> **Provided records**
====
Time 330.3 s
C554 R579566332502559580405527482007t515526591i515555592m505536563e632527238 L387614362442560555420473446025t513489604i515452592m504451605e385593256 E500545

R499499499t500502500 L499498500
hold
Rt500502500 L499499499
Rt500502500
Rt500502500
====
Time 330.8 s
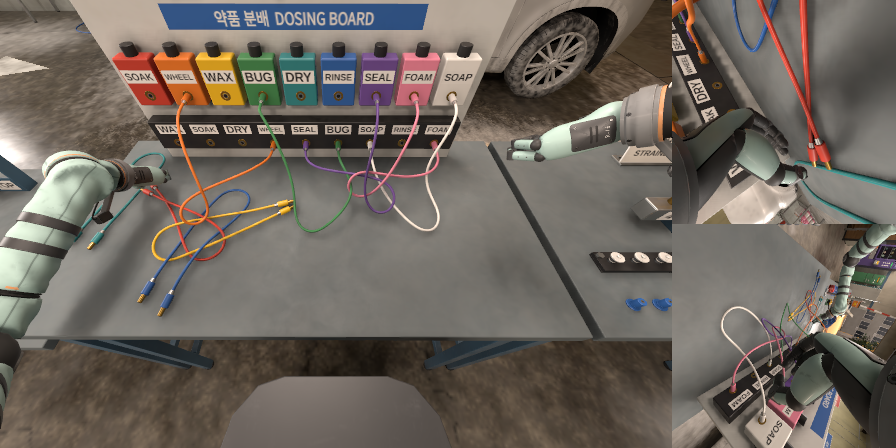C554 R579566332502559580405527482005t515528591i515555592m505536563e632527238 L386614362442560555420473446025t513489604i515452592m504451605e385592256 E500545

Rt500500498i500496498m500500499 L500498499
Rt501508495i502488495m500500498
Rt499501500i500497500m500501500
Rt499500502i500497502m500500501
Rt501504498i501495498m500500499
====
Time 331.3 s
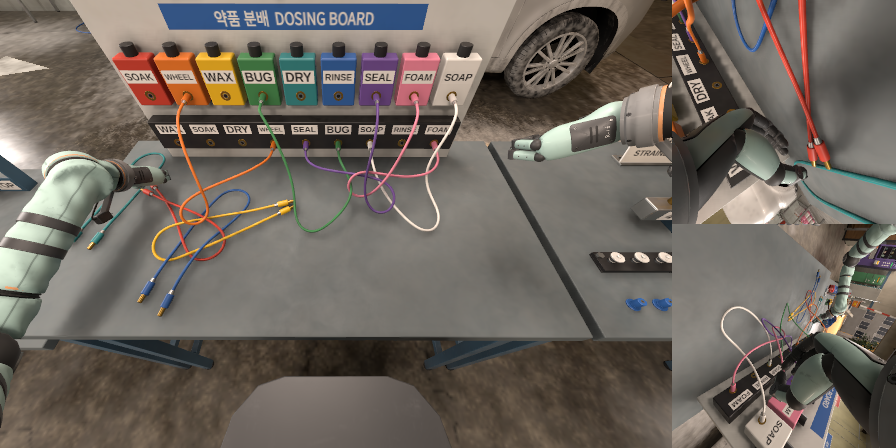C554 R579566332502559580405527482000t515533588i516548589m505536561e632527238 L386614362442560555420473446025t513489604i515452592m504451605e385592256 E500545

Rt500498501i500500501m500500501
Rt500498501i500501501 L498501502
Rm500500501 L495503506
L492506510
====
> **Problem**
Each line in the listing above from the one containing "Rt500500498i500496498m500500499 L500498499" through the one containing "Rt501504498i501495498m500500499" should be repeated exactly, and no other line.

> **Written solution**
Rt500500498i500496498m500500499 L500498499
Rt501508495i502488495m500500498
Rt499501500i500497500m500501500
Rt499500502i500497502m500500501
Rt501504498i501495498m500500499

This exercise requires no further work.